Magnesium Supplements –

Sure, eating bananas is good for osteoarthritis due to the potassium, but did you know magnesium benefits bones, too? One large study published in the American Journal of Clinical Nutrition and using subjects from the Framingham Heart Study found people who ate diets high in potassium and magnesium had higher bone density readings and stronger bones than those who didn’t.

“Magnesium has been known to help alleviate symptoms of arthritis.
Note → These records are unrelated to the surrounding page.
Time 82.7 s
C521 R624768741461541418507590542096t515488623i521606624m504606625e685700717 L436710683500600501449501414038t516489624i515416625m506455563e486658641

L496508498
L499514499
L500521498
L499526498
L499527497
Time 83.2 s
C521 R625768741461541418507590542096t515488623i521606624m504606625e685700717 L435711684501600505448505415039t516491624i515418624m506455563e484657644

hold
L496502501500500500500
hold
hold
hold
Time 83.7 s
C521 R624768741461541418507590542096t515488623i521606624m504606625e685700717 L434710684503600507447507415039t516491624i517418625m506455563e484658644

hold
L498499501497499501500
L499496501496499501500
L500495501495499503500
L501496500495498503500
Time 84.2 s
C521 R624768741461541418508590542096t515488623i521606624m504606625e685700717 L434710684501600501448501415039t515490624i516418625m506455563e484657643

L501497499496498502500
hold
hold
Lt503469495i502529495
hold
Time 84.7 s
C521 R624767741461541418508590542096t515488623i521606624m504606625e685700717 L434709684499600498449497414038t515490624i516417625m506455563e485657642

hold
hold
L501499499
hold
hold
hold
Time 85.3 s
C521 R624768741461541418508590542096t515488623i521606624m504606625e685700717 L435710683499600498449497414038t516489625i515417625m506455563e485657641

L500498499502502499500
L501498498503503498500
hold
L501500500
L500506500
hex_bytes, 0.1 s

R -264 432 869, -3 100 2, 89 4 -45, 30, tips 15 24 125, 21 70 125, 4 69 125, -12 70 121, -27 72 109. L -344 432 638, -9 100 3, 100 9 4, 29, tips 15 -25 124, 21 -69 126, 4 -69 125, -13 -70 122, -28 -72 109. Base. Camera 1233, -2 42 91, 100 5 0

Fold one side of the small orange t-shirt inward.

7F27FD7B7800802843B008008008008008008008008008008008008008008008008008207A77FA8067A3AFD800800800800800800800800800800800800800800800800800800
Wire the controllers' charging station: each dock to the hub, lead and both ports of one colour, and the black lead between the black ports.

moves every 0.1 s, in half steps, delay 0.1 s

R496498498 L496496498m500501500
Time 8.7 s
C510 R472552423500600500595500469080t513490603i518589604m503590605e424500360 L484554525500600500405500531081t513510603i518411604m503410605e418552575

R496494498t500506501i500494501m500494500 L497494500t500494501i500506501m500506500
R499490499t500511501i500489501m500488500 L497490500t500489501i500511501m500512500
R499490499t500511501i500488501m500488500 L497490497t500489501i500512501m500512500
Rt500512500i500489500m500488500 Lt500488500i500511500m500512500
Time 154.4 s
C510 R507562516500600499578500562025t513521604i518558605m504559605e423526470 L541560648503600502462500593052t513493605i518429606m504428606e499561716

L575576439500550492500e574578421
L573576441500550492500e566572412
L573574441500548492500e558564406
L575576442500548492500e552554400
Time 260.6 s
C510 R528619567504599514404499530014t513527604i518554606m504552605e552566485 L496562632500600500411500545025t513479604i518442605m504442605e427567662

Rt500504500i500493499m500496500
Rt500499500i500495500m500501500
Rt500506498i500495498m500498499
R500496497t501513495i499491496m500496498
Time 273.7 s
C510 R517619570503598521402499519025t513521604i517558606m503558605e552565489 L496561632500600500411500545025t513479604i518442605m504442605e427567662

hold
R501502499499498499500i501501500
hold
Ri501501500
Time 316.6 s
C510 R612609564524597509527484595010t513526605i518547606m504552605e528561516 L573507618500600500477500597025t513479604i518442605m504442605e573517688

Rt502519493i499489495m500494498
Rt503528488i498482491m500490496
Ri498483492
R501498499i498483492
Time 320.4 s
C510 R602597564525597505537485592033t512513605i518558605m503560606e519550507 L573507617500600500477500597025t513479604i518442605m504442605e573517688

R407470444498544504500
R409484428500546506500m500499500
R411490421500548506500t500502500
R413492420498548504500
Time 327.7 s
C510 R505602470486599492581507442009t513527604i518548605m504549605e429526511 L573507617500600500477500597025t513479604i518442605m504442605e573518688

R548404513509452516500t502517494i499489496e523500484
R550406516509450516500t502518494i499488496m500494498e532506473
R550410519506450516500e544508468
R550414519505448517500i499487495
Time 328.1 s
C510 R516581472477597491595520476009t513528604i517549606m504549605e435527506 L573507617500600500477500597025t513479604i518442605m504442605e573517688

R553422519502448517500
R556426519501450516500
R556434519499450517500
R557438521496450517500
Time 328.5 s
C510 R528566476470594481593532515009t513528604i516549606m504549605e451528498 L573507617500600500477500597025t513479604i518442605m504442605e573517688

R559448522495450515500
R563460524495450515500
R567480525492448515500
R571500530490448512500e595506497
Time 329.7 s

But despite that tens of millions of U.S. adults have arthritis, many people are low in magnesium and other important minerals,” says Michele M. Barrett, Executive Director at The Arthritis Research Institute of America. Increasing magnesium intake isn’t difficult since magnesium is in so many foods.

Foods to Eat:

  • Nuts
  • Sunflower Seeds
  • Tofu
  • Dairy Products
  • Pineapple
  • Raisins
  • Artichokes
  • Avocados
  • Okra
  • Kidney Beans
  • Lima Beans
  • Whole Grains
  • Green Vegetables
  • Bananas and Plantains
  • Potatoes

These foods are also rich in potassium and calcium, two other nutrients that along with magnesium work to strengthen and protect bone.

If you are considering taking a supplement, Web MD states the daily recommended allowance for a woman age 31 and over who is not pregnant or breastfeeding is 320 mg/day. Males are 420 mg/day.